6. Leo en Historia de la eternidad de Borges: “Es una pobre eternidad ya sin Dios, y aún sin otro poseedor y sin arquetipos.” A veces me pregunto: ¿existe en realidad una eternidad sin la noción teológica de Dios? No sé, respeto las posiciones de quienes piensan distinto a mí, pero una eternidad sin un dios, es algo así, en el plano terrenal, como una vida sin objetivos y metas, como una negación existencial, como un vacío profundo que nos lleva sin piedad a la nada.

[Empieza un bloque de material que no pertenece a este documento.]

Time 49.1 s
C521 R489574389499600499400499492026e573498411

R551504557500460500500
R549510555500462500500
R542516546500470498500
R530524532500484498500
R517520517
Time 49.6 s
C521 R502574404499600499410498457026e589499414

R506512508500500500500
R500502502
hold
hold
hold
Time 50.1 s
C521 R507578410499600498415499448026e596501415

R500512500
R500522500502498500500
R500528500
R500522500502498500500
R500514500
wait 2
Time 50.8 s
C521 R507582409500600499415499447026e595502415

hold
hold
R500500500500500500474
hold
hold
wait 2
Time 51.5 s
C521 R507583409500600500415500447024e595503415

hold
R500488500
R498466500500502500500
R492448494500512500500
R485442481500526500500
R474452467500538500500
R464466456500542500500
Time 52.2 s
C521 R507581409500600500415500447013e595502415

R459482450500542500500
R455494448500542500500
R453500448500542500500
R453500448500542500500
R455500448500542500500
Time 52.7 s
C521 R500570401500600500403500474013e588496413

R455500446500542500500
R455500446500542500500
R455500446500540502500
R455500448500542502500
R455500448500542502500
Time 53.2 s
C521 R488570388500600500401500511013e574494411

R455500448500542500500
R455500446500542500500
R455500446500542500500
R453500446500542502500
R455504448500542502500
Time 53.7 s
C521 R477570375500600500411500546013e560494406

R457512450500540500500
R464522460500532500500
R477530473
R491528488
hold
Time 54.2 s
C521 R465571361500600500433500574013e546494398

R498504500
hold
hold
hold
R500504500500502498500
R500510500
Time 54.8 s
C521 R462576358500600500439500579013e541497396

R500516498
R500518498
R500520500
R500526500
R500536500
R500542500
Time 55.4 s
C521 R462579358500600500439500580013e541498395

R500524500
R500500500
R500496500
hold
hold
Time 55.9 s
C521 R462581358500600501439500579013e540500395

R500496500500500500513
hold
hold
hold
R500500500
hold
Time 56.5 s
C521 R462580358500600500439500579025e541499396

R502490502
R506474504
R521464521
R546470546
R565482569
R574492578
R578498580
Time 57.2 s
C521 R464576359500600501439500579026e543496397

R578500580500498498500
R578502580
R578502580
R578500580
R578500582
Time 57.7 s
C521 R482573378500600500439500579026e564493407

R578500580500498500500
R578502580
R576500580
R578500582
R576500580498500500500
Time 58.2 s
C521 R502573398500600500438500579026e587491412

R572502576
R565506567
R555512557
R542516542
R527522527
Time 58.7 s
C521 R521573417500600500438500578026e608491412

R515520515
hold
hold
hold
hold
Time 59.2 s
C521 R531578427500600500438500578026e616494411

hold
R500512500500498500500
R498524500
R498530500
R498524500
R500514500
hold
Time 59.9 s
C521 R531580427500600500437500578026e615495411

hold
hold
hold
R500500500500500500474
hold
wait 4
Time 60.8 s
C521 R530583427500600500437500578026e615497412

7. ¿A quién le importa la llamada posteridad? Es más: ¿existe la posteridad? En lo particular ahora pienso que no (ya he hablado de ella en La ansiada y compleja posteridad), que es un sofisma, es decir, algo falso con apariencia de verdad. Y la razón que daré es de por sí densa: no hay posteridad posible para quien no la puede vivir en el ahora (ya que la niega en toda esencia). Aquellos que fueron reconocidos después de fallecidos, jamás se enterarán de que sus acciones dejaron una huella. La mal llamada “posteridad” es un invento que satisface a los legatarios de una obra, pero no más. Nadie podrá saber jamás de su propia posteridad, por lo que es falaz y su sola postulación va contra la razón y la lógica.